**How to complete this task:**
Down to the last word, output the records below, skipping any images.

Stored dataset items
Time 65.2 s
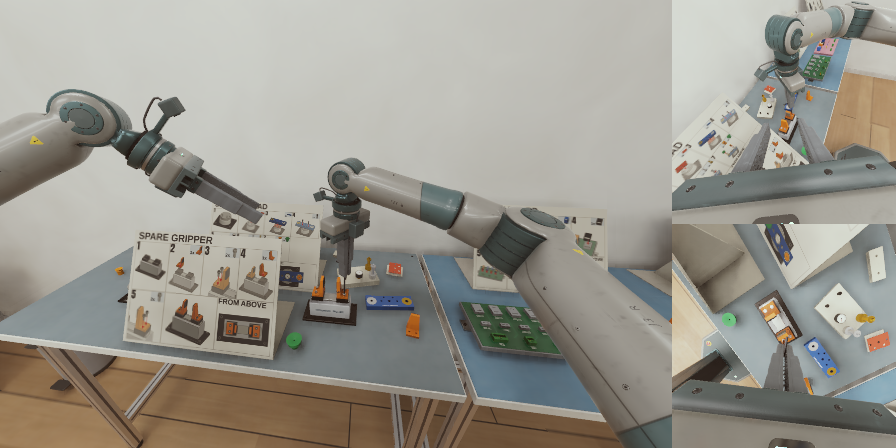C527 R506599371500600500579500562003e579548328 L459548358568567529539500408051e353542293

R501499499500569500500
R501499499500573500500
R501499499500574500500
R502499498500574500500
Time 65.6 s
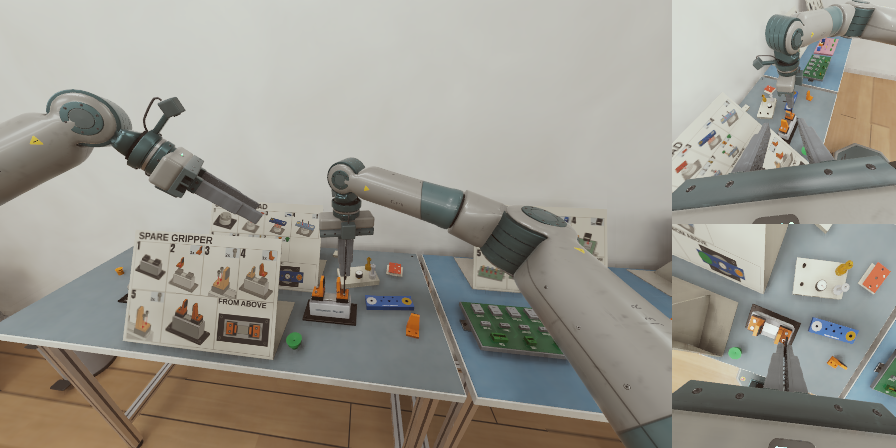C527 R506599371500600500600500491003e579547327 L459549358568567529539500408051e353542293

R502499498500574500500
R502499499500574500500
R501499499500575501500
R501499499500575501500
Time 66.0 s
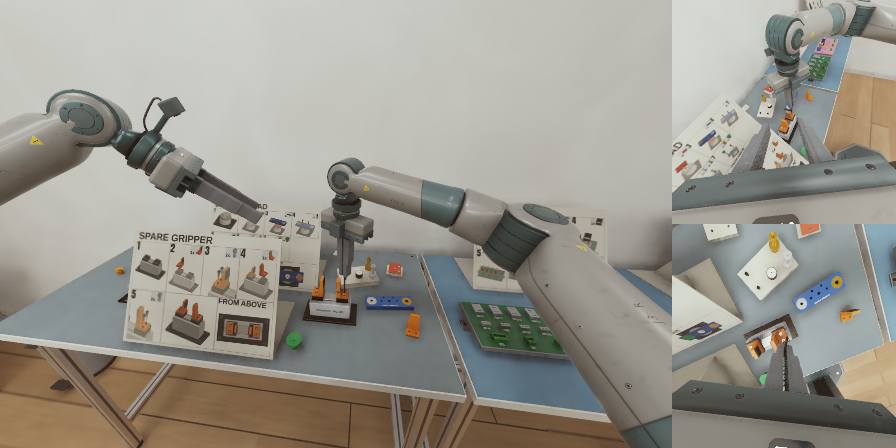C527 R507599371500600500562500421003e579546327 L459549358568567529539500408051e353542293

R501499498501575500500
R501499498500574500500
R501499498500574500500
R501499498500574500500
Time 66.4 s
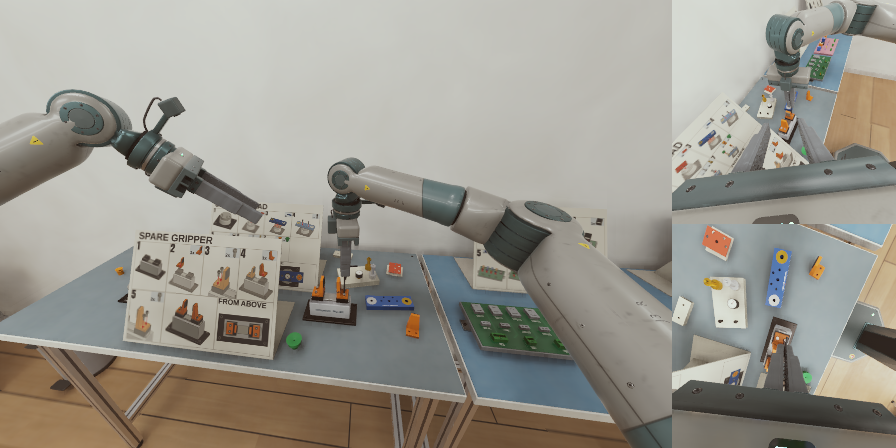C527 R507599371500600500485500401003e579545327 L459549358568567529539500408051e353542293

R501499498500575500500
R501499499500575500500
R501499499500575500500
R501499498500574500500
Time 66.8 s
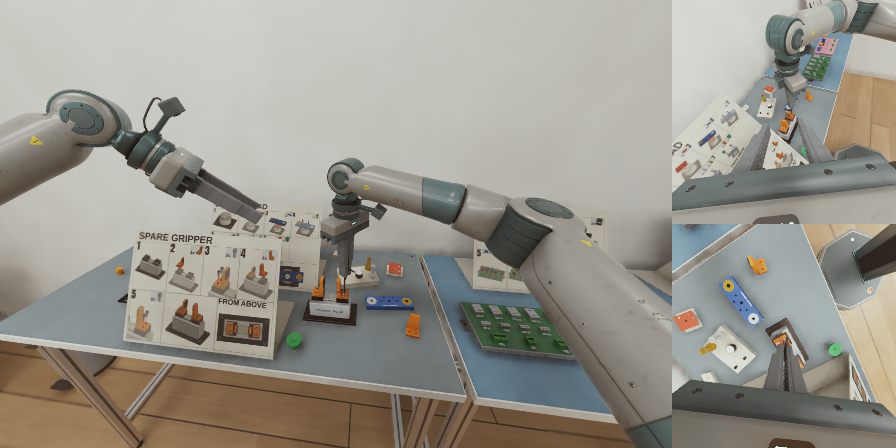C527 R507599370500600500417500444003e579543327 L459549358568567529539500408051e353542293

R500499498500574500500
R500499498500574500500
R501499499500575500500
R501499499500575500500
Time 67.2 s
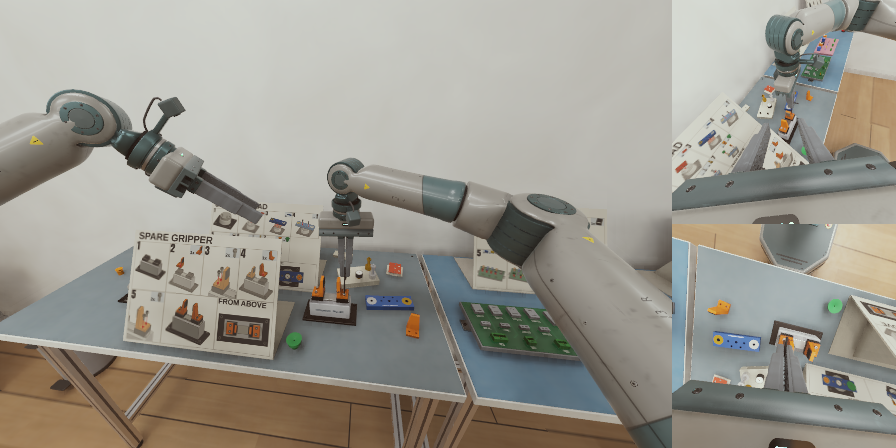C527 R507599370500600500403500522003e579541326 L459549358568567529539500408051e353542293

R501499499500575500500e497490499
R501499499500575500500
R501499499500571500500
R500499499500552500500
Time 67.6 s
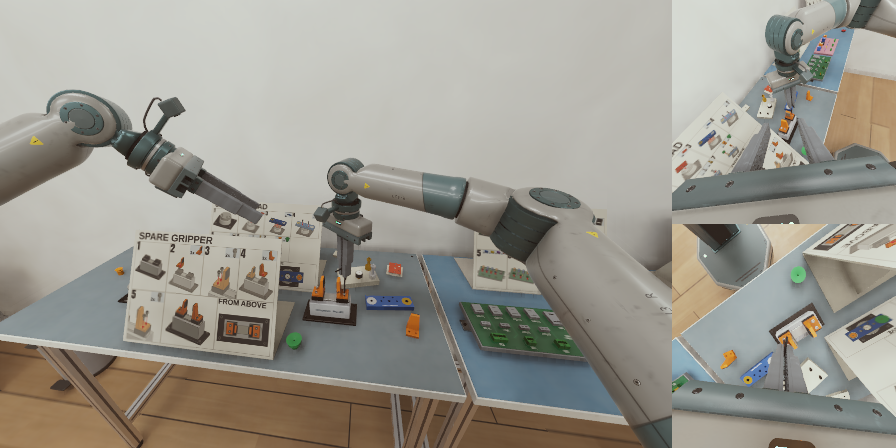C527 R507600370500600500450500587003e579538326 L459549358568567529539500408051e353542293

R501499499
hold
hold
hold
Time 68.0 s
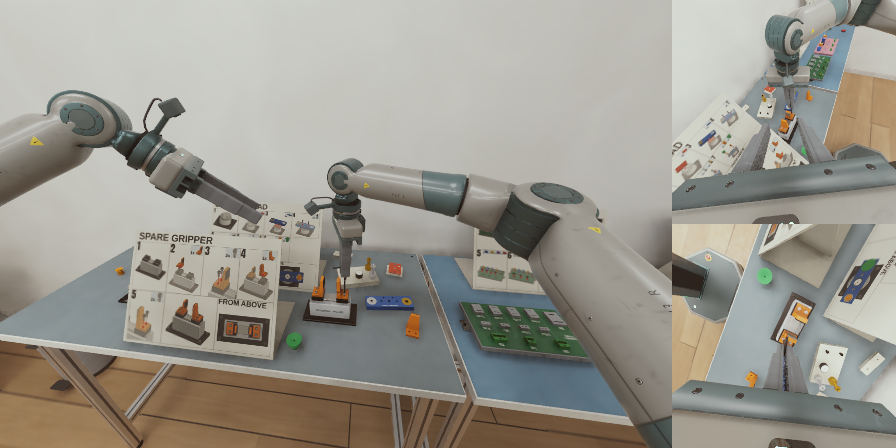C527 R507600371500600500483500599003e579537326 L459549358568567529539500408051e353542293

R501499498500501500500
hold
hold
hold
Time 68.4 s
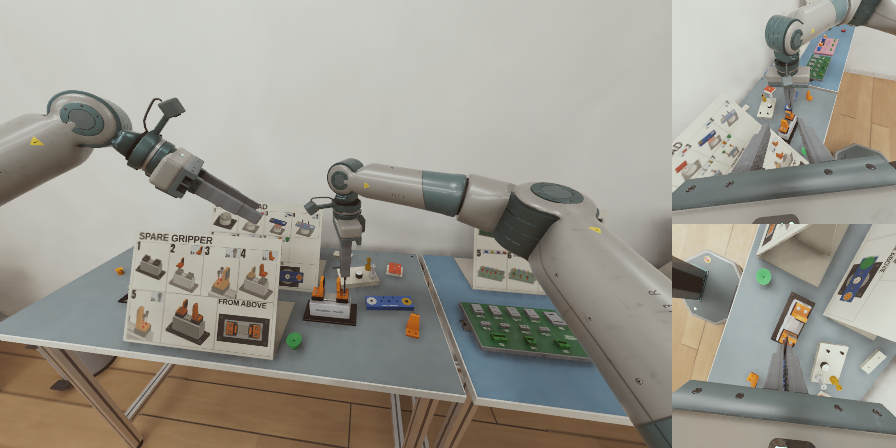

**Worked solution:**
Time 65.2 s
C527 R506599371500600500579500562003e579548328 L459548358568567529539500408051e353542293

R501499499500569500500
R501499499500573500500
R501499499500574500500
R502499498500574500500
Time 65.6 s
C527 R506599371500600500600500491003e579547327 L459549358568567529539500408051e353542293

R502499498500574500500
R502499499500574500500
R501499499500575501500
R501499499500575501500
Time 66.0 s
C527 R507599371500600500562500421003e579546327 L459549358568567529539500408051e353542293

R501499498501575500500
R501499498500574500500
R501499498500574500500
R501499498500574500500
Time 66.4 s
C527 R507599371500600500485500401003e579545327 L459549358568567529539500408051e353542293

R501499498500575500500
R501499499500575500500
R501499499500575500500
R501499498500574500500
Time 66.8 s
C527 R507599370500600500417500444003e579543327 L459549358568567529539500408051e353542293

R500499498500574500500
R500499498500574500500
R501499499500575500500
R501499499500575500500
Time 67.2 s
C527 R507599370500600500403500522003e579541326 L459549358568567529539500408051e353542293

R501499499500575500500e497490499
R501499499500575500500
R501499499500571500500
R500499499500552500500
Time 67.6 s
C527 R507600370500600500450500587003e579538326 L459549358568567529539500408051e353542293

R501499499
hold
hold
hold
Time 68.0 s
C527 R507600371500600500483500599003e579537326 L459549358568567529539500408051e353542293

R501499498500501500500
hold
hold
hold
Time 68.4 s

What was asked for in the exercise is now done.